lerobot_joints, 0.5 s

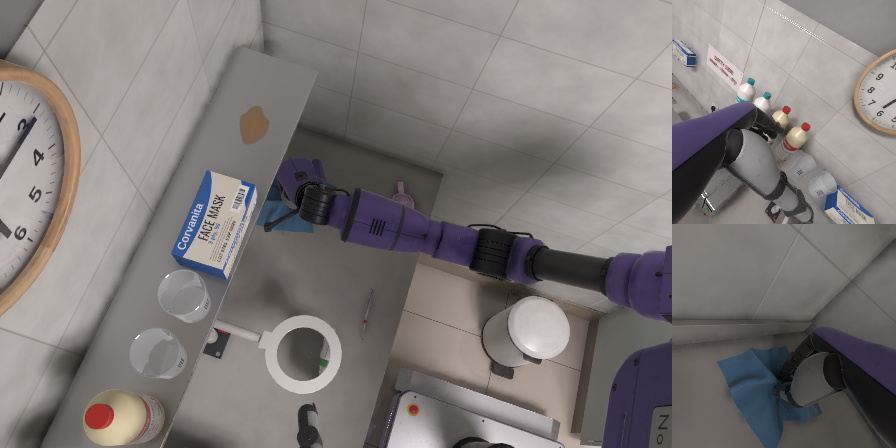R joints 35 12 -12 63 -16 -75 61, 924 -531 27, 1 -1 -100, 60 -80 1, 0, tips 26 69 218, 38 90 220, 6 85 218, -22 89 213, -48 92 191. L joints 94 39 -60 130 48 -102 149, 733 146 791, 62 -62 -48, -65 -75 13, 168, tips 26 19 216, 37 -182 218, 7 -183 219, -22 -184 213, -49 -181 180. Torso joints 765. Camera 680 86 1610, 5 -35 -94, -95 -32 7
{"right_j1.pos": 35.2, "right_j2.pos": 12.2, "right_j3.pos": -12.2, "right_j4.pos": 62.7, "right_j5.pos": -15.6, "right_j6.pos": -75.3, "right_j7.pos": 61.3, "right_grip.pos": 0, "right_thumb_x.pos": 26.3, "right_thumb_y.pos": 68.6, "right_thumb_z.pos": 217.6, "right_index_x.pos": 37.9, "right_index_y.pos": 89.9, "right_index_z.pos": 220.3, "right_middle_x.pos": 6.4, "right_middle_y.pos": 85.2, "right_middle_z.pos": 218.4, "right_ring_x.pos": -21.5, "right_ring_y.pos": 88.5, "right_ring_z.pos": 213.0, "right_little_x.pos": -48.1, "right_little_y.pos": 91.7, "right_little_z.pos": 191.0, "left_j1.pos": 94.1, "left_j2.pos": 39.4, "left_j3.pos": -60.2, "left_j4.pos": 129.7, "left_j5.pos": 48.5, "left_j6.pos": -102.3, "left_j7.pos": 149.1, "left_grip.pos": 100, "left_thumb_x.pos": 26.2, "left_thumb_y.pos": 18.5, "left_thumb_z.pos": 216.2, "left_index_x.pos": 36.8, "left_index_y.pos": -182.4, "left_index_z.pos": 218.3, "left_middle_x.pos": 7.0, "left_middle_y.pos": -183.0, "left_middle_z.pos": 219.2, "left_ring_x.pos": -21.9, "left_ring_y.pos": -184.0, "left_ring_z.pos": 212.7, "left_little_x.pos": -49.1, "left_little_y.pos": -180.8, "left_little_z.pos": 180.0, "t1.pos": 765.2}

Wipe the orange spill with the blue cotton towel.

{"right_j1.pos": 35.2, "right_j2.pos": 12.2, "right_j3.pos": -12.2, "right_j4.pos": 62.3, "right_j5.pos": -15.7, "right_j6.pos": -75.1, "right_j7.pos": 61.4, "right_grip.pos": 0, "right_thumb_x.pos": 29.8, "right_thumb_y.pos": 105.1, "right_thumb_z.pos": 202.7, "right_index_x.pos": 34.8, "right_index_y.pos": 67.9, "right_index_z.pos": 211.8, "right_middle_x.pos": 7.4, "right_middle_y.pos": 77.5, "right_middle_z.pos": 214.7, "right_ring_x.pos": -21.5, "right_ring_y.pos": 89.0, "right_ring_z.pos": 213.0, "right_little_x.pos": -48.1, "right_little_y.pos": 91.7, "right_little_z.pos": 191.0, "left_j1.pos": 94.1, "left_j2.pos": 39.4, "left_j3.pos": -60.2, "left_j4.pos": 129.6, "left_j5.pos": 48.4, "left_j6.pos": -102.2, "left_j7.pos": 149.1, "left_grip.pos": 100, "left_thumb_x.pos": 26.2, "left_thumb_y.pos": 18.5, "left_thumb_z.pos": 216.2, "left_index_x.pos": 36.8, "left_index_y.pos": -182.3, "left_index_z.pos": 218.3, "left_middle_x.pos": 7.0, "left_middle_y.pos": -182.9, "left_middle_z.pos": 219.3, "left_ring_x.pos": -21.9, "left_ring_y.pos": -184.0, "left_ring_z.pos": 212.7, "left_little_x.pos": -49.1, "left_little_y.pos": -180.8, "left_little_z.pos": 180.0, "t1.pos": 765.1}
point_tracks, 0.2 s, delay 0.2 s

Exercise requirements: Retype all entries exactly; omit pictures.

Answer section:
lerobot_joints, 0.5 s

R joints 35 12 -12 63 -16 -75 61, 924 -531 27, 1 -1 -100, 60 -80 1, 0, tips 26 69 218, 38 90 220, 6 85 218, -22 89 213, -48 92 191. L joints 94 39 -60 130 48 -102 149, 733 146 791, 62 -62 -48, -65 -75 13, 168, tips 26 19 216, 37 -182 218, 7 -183 219, -22 -184 213, -49 -181 180. Torso joints 765. Camera 680 86 1610, 5 -35 -94, -95 -32 7
{"right_j1.pos": 35.2, "right_j2.pos": 12.2, "right_j3.pos": -12.2, "right_j4.pos": 62.7, "right_j5.pos": -15.6, "right_j6.pos": -75.3, "right_j7.pos": 61.3, "right_grip.pos": 0, "right_thumb_x.pos": 26.3, "right_thumb_y.pos": 68.6, "right_thumb_z.pos": 217.6, "right_index_x.pos": 37.9, "right_index_y.pos": 89.9, "right_index_z.pos": 220.3, "right_middle_x.pos": 6.4, "right_middle_y.pos": 85.2, "right_middle_z.pos": 218.4, "right_ring_x.pos": -21.5, "right_ring_y.pos": 88.5, "right_ring_z.pos": 213.0, "right_little_x.pos": -48.1, "right_little_y.pos": 91.7, "right_little_z.pos": 191.0, "left_j1.pos": 94.1, "left_j2.pos": 39.4, "left_j3.pos": -60.2, "left_j4.pos": 129.7, "left_j5.pos": 48.5, "left_j6.pos": -102.3, "left_j7.pos": 149.1, "left_grip.pos": 100, "left_thumb_x.pos": 26.2, "left_thumb_y.pos": 18.5, "left_thumb_z.pos": 216.2, "left_index_x.pos": 36.8, "left_index_y.pos": -182.4, "left_index_z.pos": 218.3, "left_middle_x.pos": 7.0, "left_middle_y.pos": -183.0, "left_middle_z.pos": 219.2, "left_ring_x.pos": -21.9, "left_ring_y.pos": -184.0, "left_ring_z.pos": 212.7, "left_little_x.pos": -49.1, "left_little_y.pos": -180.8, "left_little_z.pos": 180.0, "t1.pos": 765.2}

Wipe the orange spill with the blue cotton towel.

{"right_j1.pos": 35.2, "right_j2.pos": 12.2, "right_j3.pos": -12.2, "right_j4.pos": 62.3, "right_j5.pos": -15.7, "right_j6.pos": -75.1, "right_j7.pos": 61.4, "right_grip.pos": 0, "right_thumb_x.pos": 29.8, "right_thumb_y.pos": 105.1, "right_thumb_z.pos": 202.7, "right_index_x.pos": 34.8, "right_index_y.pos": 67.9, "right_index_z.pos": 211.8, "right_middle_x.pos": 7.4, "right_middle_y.pos": 77.5, "right_middle_z.pos": 214.7, "right_ring_x.pos": -21.5, "right_ring_y.pos": 89.0, "right_ring_z.pos": 213.0, "right_little_x.pos": -48.1, "right_little_y.pos": 91.7, "right_little_z.pos": 191.0, "left_j1.pos": 94.1, "left_j2.pos": 39.4, "left_j3.pos": -60.2, "left_j4.pos": 129.6, "left_j5.pos": 48.4, "left_j6.pos": -102.2, "left_j7.pos": 149.1, "left_grip.pos": 100, "left_thumb_x.pos": 26.2, "left_thumb_y.pos": 18.5, "left_thumb_z.pos": 216.2, "left_index_x.pos": 36.8, "left_index_y.pos": -182.3, "left_index_z.pos": 218.3, "left_middle_x.pos": 7.0, "left_middle_y.pos": -182.9, "left_middle_z.pos": 219.3, "left_ring_x.pos": -21.9, "left_ring_y.pos": -184.0, "left_ring_z.pos": 212.7, "left_little_x.pos": -49.1, "left_little_y.pos": -180.8, "left_little_z.pos": 180.0, "t1.pos": 765.1}
point_tracks, 0.2 s, delay 0.2 s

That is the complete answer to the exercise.